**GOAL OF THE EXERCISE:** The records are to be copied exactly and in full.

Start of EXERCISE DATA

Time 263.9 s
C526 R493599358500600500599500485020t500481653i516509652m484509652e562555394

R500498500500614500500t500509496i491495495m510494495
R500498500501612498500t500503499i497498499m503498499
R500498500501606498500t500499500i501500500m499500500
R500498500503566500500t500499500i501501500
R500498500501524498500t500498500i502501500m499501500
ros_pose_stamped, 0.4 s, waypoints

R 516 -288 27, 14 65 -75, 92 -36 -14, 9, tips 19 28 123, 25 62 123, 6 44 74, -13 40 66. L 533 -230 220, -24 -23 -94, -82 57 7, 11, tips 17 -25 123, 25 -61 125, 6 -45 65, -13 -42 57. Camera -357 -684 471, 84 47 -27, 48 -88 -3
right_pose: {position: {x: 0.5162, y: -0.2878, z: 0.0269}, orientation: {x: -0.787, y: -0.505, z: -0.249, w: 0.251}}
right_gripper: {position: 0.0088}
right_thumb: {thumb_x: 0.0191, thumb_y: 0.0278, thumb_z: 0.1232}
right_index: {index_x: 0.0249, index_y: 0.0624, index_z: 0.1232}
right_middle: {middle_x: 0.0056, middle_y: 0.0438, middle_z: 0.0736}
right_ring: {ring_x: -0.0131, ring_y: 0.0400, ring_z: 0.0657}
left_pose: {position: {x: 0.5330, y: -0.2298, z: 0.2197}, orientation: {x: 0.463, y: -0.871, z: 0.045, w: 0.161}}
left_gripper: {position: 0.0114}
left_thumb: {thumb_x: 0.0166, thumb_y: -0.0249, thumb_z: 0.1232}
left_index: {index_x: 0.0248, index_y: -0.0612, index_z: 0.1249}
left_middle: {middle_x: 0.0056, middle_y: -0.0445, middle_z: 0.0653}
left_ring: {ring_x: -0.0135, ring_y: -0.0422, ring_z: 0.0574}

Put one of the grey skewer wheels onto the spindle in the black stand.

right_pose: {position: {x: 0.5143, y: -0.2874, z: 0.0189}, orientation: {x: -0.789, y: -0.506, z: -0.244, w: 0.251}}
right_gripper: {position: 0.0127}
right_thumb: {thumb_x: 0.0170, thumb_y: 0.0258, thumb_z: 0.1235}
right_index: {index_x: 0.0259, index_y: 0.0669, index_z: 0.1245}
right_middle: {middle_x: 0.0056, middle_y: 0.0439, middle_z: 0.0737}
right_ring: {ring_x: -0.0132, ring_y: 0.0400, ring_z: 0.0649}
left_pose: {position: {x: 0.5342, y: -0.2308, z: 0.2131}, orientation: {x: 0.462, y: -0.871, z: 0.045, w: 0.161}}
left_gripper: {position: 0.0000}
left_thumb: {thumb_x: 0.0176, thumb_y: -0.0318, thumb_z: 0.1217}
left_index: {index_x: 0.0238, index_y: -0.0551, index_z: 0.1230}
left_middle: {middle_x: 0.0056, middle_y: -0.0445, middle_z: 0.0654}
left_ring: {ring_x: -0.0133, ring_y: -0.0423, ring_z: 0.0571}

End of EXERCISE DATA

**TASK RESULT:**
Time 263.9 s
C526 R493599358500600500599500485020t500481653i516509652m484509652e562555394

R500498500500614500500t500509496i491495495m510494495
R500498500501612498500t500503499i497498499m503498499
R500498500501606498500t500499500i501500500m499500500
R500498500503566500500t500499500i501501500
R500498500501524498500t500498500i502501500m499501500
ros_pose_stamped, 0.4 s, waypoints

R 516 -288 27, 14 65 -75, 92 -36 -14, 9, tips 19 28 123, 25 62 123, 6 44 74, -13 40 66. L 533 -230 220, -24 -23 -94, -82 57 7, 11, tips 17 -25 123, 25 -61 125, 6 -45 65, -13 -42 57. Camera -357 -684 471, 84 47 -27, 48 -88 -3
right_pose: {position: {x: 0.5162, y: -0.2878, z: 0.0269}, orientation: {x: -0.787, y: -0.505, z: -0.249, w: 0.251}}
right_gripper: {position: 0.0088}
right_thumb: {thumb_x: 0.0191, thumb_y: 0.0278, thumb_z: 0.1232}
right_index: {index_x: 0.0249, index_y: 0.0624, index_z: 0.1232}
right_middle: {middle_x: 0.0056, middle_y: 0.0438, middle_z: 0.0736}
right_ring: {ring_x: -0.0131, ring_y: 0.0400, ring_z: 0.0657}
left_pose: {position: {x: 0.5330, y: -0.2298, z: 0.2197}, orientation: {x: 0.463, y: -0.871, z: 0.045, w: 0.161}}
left_gripper: {position: 0.0114}
left_thumb: {thumb_x: 0.0166, thumb_y: -0.0249, thumb_z: 0.1232}
left_index: {index_x: 0.0248, index_y: -0.0612, index_z: 0.1249}
left_middle: {middle_x: 0.0056, middle_y: -0.0445, middle_z: 0.0653}
left_ring: {ring_x: -0.0135, ring_y: -0.0422, ring_z: 0.0574}

Put one of the grey skewer wheels onto the spindle in the black stand.

right_pose: {position: {x: 0.5143, y: -0.2874, z: 0.0189}, orientation: {x: -0.789, y: -0.506, z: -0.244, w: 0.251}}
right_gripper: {position: 0.0127}
right_thumb: {thumb_x: 0.0170, thumb_y: 0.0258, thumb_z: 0.1235}
right_index: {index_x: 0.0259, index_y: 0.0669, index_z: 0.1245}
right_middle: {middle_x: 0.0056, middle_y: 0.0439, middle_z: 0.0737}
right_ring: {ring_x: -0.0132, ring_y: 0.0400, ring_z: 0.0649}
left_pose: {position: {x: 0.5342, y: -0.2308, z: 0.2131}, orientation: {x: 0.462, y: -0.871, z: 0.045, w: 0.161}}
left_gripper: {position: 0.0000}
left_thumb: {thumb_x: 0.0176, thumb_y: -0.0318, thumb_z: 0.1217}
left_index: {index_x: 0.0238, index_y: -0.0551, index_z: 0.1230}
left_middle: {middle_x: 0.0056, middle_y: -0.0445, middle_z: 0.0654}
left_ring: {ring_x: -0.0133, ring_y: -0.0423, ring_z: 0.0571}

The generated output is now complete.